Mandy sacou logo o climão, e me puxou para fora da mesa.

- Desculpa Eli, meu pai é... - sussurrou ela.

- Imagina, Mandy, ele não tem nada a ver com isso. Na verdade, quando digo que sou da equipe, é logo isso que as pessoas pensam. – A acalmei.

Ela sorriu tristemente para mim. Porque ninguém melhor que ela, sabia do meu drama interno, e todas as minhas frustrações. Ela me ouviu reclamar o ensino médio inteiro.

- Vem, vamos pegar um refri para você. – Ela me puxou novamente.

Me servi de refrigerante e dos mini pãezinhos com churrasco.

Não demorou para os tios dela começarem a me perguntar sobre as provas, os carros, os pilotos, e sobre o campeonato. Aí sim o assunto rendeu. E como sempre, eu estava na roda de homens perto da churrasqueira falando sobre rally. E as mulheres em rodinhas cochichando e me lançando olhares furtivos hora ou outra. Não é por nada, mas ô bicho desconfiado esse tal de mulher, viu? Não sei se elas achavam que eu estava dando em cima dos caras, ou se eu era muito macho, ou algo assim.

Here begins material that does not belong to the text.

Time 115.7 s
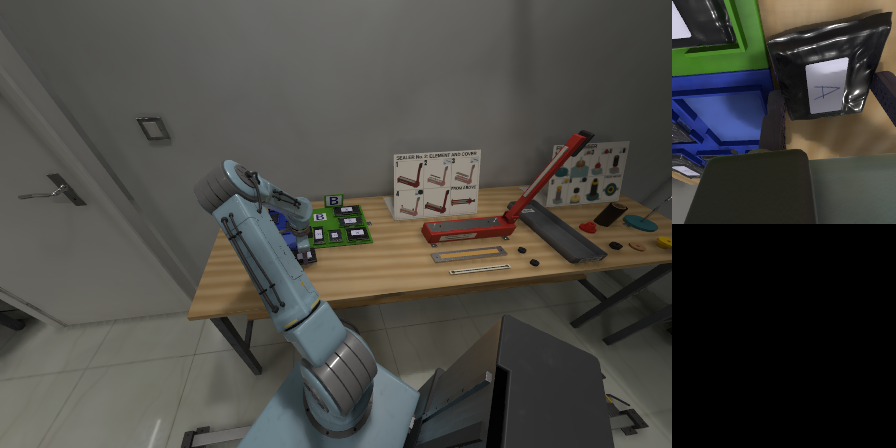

Lá pela meia noite e meia, resolvi ir embora, saí pelo portão, e vi a costumeira poça de óleo embaixo do Lestat. Abri o capô e verifiquei o nível com a luz do celular. Estava baixo, mas não tanto quanto eu pensei, então fechei o capô, e me despedi dela, de seus tios, e fui embora.

Ah... Uma noite leve para variar, sem cobranças, e sem eu ter que insultar ninguém. Uma noite sendo uma garota quase normal.

Guardei Lestat na garagem, desliguei a bateria, já que ninguém andava com ele enquanto estávamos fora, e entrei em casa. Fui naturalmente recebida pela tromba do meu pai. Ignorei-o, joguei a chave no raque, e fui para o quarto.

Arrumei minha mochila, deixei ela pronta para a manhã seguinte, e a roupa que eu ia, já separada.

Desfiz a trança, caí na cama agarrando meu Stitch de pelúcia, e dormi.